Cada uno desarrollaba su estrategia.

Ella eligió un té inglés -qué alivio, quedaban tres saquitos- y él uno indio, que detestaba, sólo por darle un toque exótico a la sobremesa.

Pero el hervor del agua demora la ceremonia del té un par de minutos más de lo que fueron capaces de soportar, y los besos trajeron los besos, y las manos llegaron a sus destinos, y el sofá recibió encantado las cáscaras de ropa y el amor que se hicieron por primera vez en la historia.

Cuando en el sofá volvió a reinar la calma, ya se habían alborotado los corazones.

Ella le prometió amarlo para siempre, y él le creyó y la amó para siempre.

El le juró amor eterno, y ella calculó cuánto duraría esa eternidad. Le dijo:

– Hacía mucho tiempo que no me sentía así, tan bien. Quiero que no se acabe nunca esta sensación. Eres…me gustas, y estoy hecha un lío. No quiero lastimarte, y tengo mucho miedo de que me lastimes. Tú no sabes lo mal que lo pase, tú no sabes…

El no lo sabía, claro, cómo iba a saberlo. Nunca le hizo preguntas, quién sabe si por falta de oportunidad o por respeto. Siempre había buscado las respuestas que iba necesitando en los entresijos de sus palabras.
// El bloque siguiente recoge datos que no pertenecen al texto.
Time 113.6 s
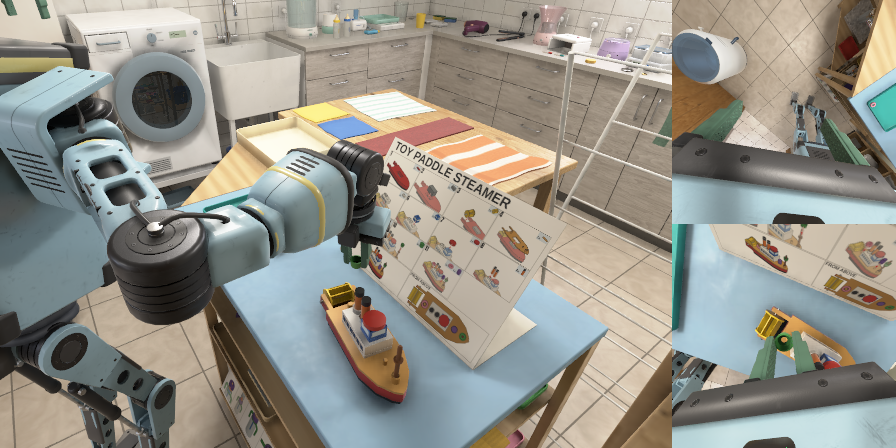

No lo sabía, pero se lo imaginaba.

– Todos tenemos algo a lo que acostumbrarnos – dijo, y ya no hablaba él, al menos no el que había planeado el camino y cuidado cada detalle de la seducción. Su voz y sus palabras ya eran débiles, ya no tenía el control. En algún momento de la noche había alzado las barreras. Todos sus deseos, que hasta hacía poco tiempo tenían un objetivo único, definido y de dos plazas, se habían dispersado. Deseaba al mismo tiempo consolarla, hacerla feliz, besarla, protegerla; todos sinónimos en tales circunstancias.

Las palabras eran tantas que fueron silencio, que no podían soportar si no era en el beso, que casi nadie sabe, puede ni quiere controlar.

Como las lágrimas, que llegaron más pronto que tarde. Y los sollozos.

Ella:

-Ya no quiero amar a nadie más que a ti.

-No digas esas cosas ahora, no…

-Ya no quiero que nadie más que tú me ame.

-No, no…

La voz de ella sonaba desesperada y femenina como nunca.

-No me abandones jamás, te necesito.

-Pero si no te voy a dejar, che, no seas tonta -dijo él, sorprendido y abrumado a una.

-No, no dejes que nunca muera lo que siento, no soportaría vivir sin amarte.

-Pero si…

El estaba atónito en medio de la desesperación de ella, y no sabía hacer otra cosa que dejarse llevar. La voz de mujer era como una marea doliente que lo privaba de su voluntad.

-No me digas peros. Tú te das cuenta de lo que me has hecho? Ya no existo. Ya sólo soy una parte de ti, de tu persona. Me has quitado la vida. Ya no existo. No existo.

-…

-Y si tú algún día no estuvieras no lo soportaría. No soportaría el frío, ni la soledad, ni la noche, ni la escollera, ni la luna, ni las calles ni los camareros, ni las canciones, ni…

-Mi amor..!- la interrumpió él, iniciando el nuevo placer, que fue breve, intenso y creciente.

El acento del amor y del deseo quiso provocar el punto álgido del placer que ninguno de los dos conocía hasta entonces, y coincidió con la primera presión de los pulgares fuertes en el cuello largo y delicado, e hizo que ella se atragantara con su último estertor.

Los ojos de él rezumaban ternura y piedad, y vieron alivio y gratitud en los de ella, que no dejaron de mirarlo, ni lo harán jamás.

En el bar

Ella estaba sentada en el bar del antiguo edificio de la Via Laietana esquina Jaume I, pero en realidad viajaba por otros edificios y por otros momentos.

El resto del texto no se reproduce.